Gambling, heroin, alcohol, shopping, pills. I hate it all. A lot of people make a moral differentiation between a hobo with a needle in his arm and the guy getting in debt to bet on a football game.

I do not.

I also don't subscribe to the disease model of addiction, and no amount of public health messaging is going to change that. Some substances create chemical dependency fast. Crack, for instance. But most take time. Days, weeks, months of repeated choices before the trap closes. Not to mention that everyone knows, from a very young age, what addiction is and what substances produce it. They knew it when they picked up the thing for the first time, and did it anyway. Which is why I insist that the addict becomes an addict as an outward expression of who they already are, which is, in my harsh and likely unfair estimation, garbage. Selfish garbage who will lie to your face, steal from your wallet, and ruin your Thanksgiving, then ask you to feel sorry for them because they can't help it.

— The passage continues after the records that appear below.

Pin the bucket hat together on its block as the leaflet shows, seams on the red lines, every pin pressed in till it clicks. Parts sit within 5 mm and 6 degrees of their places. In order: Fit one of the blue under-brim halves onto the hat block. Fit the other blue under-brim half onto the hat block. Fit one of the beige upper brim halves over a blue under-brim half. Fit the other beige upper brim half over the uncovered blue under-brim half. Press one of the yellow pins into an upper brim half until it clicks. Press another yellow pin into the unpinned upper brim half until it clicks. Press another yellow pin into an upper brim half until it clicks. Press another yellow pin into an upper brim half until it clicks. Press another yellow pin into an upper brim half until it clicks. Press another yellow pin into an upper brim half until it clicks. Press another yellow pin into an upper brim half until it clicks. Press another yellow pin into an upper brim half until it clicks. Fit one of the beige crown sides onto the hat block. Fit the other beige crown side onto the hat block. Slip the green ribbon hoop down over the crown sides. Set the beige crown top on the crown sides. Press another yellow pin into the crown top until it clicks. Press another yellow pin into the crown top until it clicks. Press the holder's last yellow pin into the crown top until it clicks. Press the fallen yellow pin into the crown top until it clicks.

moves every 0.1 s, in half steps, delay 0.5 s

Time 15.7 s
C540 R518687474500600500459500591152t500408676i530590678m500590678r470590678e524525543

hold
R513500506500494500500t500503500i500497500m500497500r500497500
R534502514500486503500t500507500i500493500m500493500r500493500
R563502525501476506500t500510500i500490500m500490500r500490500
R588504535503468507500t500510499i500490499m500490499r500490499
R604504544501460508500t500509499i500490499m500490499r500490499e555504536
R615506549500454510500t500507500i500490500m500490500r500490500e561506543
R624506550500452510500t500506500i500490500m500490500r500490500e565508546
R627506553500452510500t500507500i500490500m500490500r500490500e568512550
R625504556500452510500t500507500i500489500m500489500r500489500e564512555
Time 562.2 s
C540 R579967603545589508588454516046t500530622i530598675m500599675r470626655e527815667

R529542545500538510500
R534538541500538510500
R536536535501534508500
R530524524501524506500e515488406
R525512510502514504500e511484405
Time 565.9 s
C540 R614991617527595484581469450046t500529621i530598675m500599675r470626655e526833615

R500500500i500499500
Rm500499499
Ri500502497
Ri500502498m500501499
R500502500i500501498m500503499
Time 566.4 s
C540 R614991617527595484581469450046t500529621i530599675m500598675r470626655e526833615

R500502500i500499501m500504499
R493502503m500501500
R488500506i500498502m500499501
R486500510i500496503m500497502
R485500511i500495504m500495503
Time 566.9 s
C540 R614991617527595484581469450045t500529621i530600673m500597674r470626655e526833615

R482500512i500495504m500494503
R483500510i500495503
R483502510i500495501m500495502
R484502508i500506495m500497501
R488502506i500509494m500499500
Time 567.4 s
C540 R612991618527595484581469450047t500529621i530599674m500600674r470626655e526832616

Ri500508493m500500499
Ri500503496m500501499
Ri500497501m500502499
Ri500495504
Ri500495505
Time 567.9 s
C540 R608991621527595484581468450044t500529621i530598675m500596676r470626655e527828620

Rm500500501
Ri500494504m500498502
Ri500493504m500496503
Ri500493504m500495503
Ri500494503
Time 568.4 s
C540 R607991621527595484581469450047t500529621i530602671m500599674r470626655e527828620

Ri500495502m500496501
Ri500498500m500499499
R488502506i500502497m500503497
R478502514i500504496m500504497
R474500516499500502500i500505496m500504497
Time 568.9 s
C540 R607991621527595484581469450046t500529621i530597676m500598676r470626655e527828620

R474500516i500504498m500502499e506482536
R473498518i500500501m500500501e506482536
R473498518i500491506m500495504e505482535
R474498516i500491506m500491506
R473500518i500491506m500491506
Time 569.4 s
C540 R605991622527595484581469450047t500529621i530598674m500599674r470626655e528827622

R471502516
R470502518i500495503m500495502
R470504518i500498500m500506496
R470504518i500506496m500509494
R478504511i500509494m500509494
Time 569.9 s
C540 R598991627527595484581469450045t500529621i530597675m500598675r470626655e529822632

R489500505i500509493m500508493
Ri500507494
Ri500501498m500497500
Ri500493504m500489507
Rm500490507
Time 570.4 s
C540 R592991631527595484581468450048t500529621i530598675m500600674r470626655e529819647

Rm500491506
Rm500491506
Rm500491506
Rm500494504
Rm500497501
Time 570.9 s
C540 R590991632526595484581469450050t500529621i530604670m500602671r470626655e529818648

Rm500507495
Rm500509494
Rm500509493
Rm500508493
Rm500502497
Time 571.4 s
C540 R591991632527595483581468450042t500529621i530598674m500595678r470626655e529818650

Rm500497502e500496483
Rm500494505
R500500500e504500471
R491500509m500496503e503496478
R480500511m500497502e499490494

I know. I'm a real treat at parties.

I do have enough self-awareness to know there's a glaring problem with my ideology on addiction: it has never helped a single addict recover and go on to have a good life. So while I may be correct about the moral architecture of addiction, correctness alone is not a useful contribution. And because I know this, I've spent years trying to figure out what, exactly, would make me extend grace to a person I instinctively want to throw away.

In 2006, Sherrybaby, a tiny indie film with a two-million-dollar budget, answered that question so completely that I have not needed to revisit it since.

Sherry Swanson and the Problem with Pity

Hollywood has a preferred version of the addict. You have seen her a hundred times. She is beautiful and tragic. She had a good life and then something terrible happened. The substance swept in. She was powerless! There will be a scene where a kind doctor or a patient loved one explains the disease model in gentle language, and the audience gets to nod along and feel enlightened for not judging. The addict is absolved before the third act even begins.

This is a cop-out. And every screenwriter who takes the easy route knows it. Lucky for all of us, director Laurie Collyer didn't take that weasel's way out, and neither did Maggie Gyllenhaal.

Sherrybaby does not deal in pity.

Sherry Swanson is a recovering heroin addict who's just been released from prison after three years for robbery. She's not a victim when we meet her. She's a liar. She uses sex to get what she wants, trading a blowjob for a job placement at a youth center and sleeping with the halfway house supervisor. She smothers her five-year-old daughter Alexis with a desperate, clinging need that has nothing to do with Alexis's wellbeing and everything to do with Sherry's image of herself as a good mother. She is selfish, volatile, and frequently embarrassing to watch.